On Monday, the Supreme court announced it would hear a challenge to the Clean Elections Act, a law adopted by Arizona voters in 1998 that is designed to limit campaign spending by providing public funding to candidates.

Candidates can opt out of the public funding to avoid its pre-set spending limits, but by doing so they may be inadvertently helping their opponent. If a candidate opts out of the public funding, and receives private funding above the pre-set limit, the state provides “matching” public funds to the other candidates.

The court has already signaled its disapproval of the legislation. In June, it blocked the state from providing “matching funds” to candidates running for office.

The law is being challenged by libertarians who claim it unfairly punishes candidates who raise private money by forcing them to cut back their spending in order to avoid their opponent receiving additional public funds.

The court is set to hear arguments for McComish v. Bennett in the spring.

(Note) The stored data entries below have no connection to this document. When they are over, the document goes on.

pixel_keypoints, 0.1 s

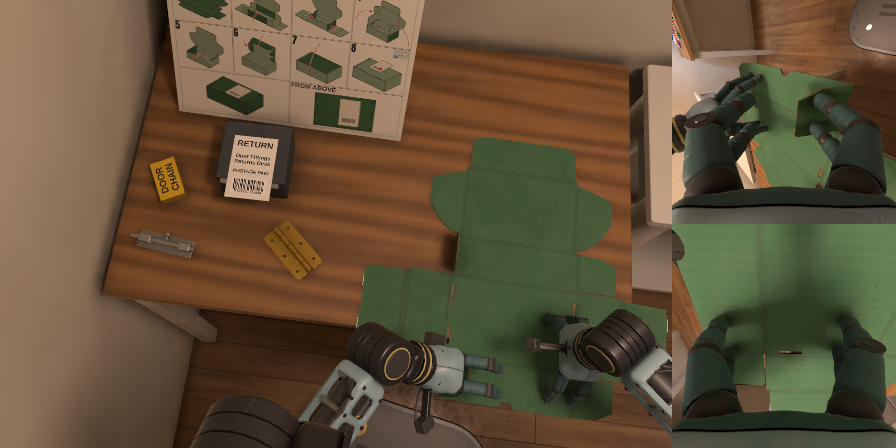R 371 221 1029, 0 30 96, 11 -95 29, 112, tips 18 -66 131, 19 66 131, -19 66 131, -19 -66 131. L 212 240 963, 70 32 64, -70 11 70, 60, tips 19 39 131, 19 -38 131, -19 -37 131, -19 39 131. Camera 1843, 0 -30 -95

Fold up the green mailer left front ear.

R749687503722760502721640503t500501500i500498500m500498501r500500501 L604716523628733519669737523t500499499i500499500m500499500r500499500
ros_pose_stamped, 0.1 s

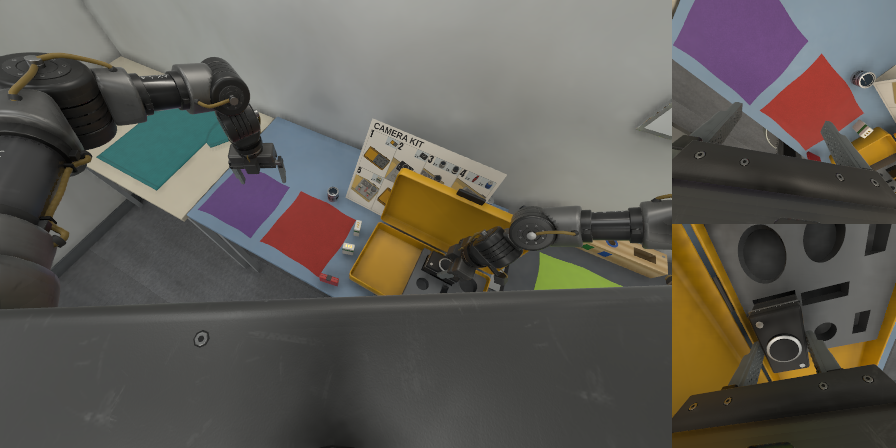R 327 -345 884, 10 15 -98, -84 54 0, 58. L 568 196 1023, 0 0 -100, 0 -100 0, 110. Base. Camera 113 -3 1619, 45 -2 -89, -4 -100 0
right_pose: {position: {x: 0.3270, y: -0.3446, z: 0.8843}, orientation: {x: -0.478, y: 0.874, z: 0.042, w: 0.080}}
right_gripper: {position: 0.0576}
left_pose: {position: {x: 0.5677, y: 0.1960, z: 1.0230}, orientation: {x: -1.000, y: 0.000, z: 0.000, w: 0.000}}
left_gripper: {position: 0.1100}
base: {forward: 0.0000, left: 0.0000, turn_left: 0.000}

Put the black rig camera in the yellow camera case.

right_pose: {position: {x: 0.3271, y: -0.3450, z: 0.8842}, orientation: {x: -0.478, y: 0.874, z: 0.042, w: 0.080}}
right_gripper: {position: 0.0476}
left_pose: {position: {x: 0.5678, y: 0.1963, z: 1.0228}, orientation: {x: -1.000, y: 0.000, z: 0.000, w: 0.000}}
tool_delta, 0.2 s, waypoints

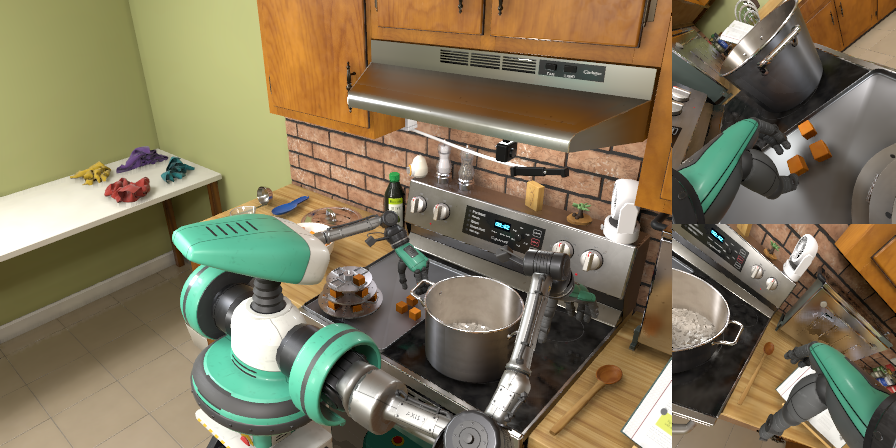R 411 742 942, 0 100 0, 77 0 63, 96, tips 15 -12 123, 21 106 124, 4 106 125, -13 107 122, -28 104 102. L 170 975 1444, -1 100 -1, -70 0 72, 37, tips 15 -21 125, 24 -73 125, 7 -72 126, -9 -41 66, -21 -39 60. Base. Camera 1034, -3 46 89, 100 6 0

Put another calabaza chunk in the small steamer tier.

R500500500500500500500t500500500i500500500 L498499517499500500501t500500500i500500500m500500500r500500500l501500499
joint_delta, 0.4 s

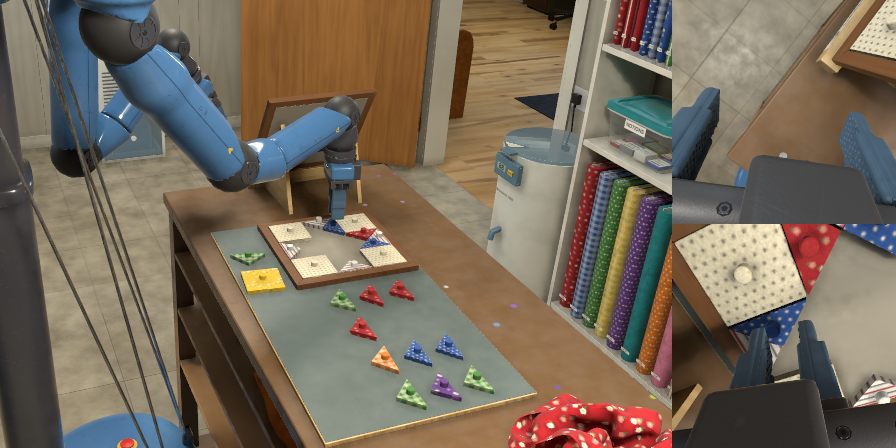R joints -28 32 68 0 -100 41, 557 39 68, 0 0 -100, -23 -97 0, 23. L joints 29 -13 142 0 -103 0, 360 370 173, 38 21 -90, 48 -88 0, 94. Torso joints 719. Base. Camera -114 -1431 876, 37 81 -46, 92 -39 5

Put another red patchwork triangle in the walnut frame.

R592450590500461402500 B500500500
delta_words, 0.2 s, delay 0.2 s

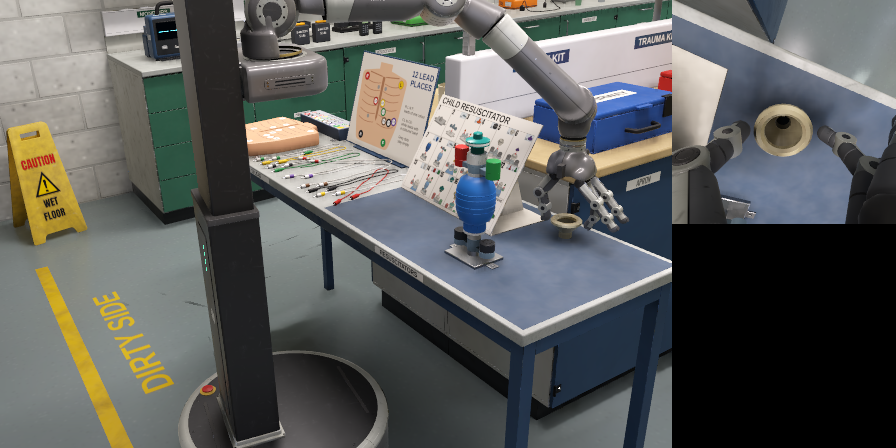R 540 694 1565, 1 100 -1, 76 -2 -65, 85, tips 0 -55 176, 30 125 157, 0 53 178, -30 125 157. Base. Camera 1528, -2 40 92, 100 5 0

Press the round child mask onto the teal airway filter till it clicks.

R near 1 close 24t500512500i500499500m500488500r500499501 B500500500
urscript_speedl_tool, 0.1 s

“Public financing has a number of benefits, including reducing the threat of corruption and the appearance of corruption, providing a jump start for new candidates who are not professional politicians, and freeing up candidates and officeholders to have more time to interact with voters,” Richard Hasen of the Loyola Law School in Los Angeles said. “The whole point of the extra matching funds in the Arizona plan is to give candidates assurance they won’t be vastly outspent in their election.”

“While an adverse ruling by the Supreme Court in McComish would not mean that all public financing systems would be unconstitutional, it would eliminate one of the best ways to create effective public financing systems,” Hasen added.

Those challenging the Clean Elections Act have an important precedent on their side. In 2008, the Supreme Court struck down the “millionaire’s amendment” in the McCain-Feingold campaign finance act that allowed candidates to accept larger contributions if they faced an opponent who was spending large sums of private money. The court ruled that the attempt to equalize campaign spending violated the First Amendment.

“We’re ecstatic that we have a chance to put an end to the worst features of taxpayer subsidies for politicians,” Clint Bolick, a lawyer for the Goldwater Institute in Phoenix, said. “The matching-funds system brazenly violates the First Amendment right of candidates to speak without having government put its thumb on the scale for their opponents.”

In January of 2010, the Supreme Court struck down another provision of the McCain-Feingold campaign finance act in its ruling on Citizens United v. Federal Election Commission.